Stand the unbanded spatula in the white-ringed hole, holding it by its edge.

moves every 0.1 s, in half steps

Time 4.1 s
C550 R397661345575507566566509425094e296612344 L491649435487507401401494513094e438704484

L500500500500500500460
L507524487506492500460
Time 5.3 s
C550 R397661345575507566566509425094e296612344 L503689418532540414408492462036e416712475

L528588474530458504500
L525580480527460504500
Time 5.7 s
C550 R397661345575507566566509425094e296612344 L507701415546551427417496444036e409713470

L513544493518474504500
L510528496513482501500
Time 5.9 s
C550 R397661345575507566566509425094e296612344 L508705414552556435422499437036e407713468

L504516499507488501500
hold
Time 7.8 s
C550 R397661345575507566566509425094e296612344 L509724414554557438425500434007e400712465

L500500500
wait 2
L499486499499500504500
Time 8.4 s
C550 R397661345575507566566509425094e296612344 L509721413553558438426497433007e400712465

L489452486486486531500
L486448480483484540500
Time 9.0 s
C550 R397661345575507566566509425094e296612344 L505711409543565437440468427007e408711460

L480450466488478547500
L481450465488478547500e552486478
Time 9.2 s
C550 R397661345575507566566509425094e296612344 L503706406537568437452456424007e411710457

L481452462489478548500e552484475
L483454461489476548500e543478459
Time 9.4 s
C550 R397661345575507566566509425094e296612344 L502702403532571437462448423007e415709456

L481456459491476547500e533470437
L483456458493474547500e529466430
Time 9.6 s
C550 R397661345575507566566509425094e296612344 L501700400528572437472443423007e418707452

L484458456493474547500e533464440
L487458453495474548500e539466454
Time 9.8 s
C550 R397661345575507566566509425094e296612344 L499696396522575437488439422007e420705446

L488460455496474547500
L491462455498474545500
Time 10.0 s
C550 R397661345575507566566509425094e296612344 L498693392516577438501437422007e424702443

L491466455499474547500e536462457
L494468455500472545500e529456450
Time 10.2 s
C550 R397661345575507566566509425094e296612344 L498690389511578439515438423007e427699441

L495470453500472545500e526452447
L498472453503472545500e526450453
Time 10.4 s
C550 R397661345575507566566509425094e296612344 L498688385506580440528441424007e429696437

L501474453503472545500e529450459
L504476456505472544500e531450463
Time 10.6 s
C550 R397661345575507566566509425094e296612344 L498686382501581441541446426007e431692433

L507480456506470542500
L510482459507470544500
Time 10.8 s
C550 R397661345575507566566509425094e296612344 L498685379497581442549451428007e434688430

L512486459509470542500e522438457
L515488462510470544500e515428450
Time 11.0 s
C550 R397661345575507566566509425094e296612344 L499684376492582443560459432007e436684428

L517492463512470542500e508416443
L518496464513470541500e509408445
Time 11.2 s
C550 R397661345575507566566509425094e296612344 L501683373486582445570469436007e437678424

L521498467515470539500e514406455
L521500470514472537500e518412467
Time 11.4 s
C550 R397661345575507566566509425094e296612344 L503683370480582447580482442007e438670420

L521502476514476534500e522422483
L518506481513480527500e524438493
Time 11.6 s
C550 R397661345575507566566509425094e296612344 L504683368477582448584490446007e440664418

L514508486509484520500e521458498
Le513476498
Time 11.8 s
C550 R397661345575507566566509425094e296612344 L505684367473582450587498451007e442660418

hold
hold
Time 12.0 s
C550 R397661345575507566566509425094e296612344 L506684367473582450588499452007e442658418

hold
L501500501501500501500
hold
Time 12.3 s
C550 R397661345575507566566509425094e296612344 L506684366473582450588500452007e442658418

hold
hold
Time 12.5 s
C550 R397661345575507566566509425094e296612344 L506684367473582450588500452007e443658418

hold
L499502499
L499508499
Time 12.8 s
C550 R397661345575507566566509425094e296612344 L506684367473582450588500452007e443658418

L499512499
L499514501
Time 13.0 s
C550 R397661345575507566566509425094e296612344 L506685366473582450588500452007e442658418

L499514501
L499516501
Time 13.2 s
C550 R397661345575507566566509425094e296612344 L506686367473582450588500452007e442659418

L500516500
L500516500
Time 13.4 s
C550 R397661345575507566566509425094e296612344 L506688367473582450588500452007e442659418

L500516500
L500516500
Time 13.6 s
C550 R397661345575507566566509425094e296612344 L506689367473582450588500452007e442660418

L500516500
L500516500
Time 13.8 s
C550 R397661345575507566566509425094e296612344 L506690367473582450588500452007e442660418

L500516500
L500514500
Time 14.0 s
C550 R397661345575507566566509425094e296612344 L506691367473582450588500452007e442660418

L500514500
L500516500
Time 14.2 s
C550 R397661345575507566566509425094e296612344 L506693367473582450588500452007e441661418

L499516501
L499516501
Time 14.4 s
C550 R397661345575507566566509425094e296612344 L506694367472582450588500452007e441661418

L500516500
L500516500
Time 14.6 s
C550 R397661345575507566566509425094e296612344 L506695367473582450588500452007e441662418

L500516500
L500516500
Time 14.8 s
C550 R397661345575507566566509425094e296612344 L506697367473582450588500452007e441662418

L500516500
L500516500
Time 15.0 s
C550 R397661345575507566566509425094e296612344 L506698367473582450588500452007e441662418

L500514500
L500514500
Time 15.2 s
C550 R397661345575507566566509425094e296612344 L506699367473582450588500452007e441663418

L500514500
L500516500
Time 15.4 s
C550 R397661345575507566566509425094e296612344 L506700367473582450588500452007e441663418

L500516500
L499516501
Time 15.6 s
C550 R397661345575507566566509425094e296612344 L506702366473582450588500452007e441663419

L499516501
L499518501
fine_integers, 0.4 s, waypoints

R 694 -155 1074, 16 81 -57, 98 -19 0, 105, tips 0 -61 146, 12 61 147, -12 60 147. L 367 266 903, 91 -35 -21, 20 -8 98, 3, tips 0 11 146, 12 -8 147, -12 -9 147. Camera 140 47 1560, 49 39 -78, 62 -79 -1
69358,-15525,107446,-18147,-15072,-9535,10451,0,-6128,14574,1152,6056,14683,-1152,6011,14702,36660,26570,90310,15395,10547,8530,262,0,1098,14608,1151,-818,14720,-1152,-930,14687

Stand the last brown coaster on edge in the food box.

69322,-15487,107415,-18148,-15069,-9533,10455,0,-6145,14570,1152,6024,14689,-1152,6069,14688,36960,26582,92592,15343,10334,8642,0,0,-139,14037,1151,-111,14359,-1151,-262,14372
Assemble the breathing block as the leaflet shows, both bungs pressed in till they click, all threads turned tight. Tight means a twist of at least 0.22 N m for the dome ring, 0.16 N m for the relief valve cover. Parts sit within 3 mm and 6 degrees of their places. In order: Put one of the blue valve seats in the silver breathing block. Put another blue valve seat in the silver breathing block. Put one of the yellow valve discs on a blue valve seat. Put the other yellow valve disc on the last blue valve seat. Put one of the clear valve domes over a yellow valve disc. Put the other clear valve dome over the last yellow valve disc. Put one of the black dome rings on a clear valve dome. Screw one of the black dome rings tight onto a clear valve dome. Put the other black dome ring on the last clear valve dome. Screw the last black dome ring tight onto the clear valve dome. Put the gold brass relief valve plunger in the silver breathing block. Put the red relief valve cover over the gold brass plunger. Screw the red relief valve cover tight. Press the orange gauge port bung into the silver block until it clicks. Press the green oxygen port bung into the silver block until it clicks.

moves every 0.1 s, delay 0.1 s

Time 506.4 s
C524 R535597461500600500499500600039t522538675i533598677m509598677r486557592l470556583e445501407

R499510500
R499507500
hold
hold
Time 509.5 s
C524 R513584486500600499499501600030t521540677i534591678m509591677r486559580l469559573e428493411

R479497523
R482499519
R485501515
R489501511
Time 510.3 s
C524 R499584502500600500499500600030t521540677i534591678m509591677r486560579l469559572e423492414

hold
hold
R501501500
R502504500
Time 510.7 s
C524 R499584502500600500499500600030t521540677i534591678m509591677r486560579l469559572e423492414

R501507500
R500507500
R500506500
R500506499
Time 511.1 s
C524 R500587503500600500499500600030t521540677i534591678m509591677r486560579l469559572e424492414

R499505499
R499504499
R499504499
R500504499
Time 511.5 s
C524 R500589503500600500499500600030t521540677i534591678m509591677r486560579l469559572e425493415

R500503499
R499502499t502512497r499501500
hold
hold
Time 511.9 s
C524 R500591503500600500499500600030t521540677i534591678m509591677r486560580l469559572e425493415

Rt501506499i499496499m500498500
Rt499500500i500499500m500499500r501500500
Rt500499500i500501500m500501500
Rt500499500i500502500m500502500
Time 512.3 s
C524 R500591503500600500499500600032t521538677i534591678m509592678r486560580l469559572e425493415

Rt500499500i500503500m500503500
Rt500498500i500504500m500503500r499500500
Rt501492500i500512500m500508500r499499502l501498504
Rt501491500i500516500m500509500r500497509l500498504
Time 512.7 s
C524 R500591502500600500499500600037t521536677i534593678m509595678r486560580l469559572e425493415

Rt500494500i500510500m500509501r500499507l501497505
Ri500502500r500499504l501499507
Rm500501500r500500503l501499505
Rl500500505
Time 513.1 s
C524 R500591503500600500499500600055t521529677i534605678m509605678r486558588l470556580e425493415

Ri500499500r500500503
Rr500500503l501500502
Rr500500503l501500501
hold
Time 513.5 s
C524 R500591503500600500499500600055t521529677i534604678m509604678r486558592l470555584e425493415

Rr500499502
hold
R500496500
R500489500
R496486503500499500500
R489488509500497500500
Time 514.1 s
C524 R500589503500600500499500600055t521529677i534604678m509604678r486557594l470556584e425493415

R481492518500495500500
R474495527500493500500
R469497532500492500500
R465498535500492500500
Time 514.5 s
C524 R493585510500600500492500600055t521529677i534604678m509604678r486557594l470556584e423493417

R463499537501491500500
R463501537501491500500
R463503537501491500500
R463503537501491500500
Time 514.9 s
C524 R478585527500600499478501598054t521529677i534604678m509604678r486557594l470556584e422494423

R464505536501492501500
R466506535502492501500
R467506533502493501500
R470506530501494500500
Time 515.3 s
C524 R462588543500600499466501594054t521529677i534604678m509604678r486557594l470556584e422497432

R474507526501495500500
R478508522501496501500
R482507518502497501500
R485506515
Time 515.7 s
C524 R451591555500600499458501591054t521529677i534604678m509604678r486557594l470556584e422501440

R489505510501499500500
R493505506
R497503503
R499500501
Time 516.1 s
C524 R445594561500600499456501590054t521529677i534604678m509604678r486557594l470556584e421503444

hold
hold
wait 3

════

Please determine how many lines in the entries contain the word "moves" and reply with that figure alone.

2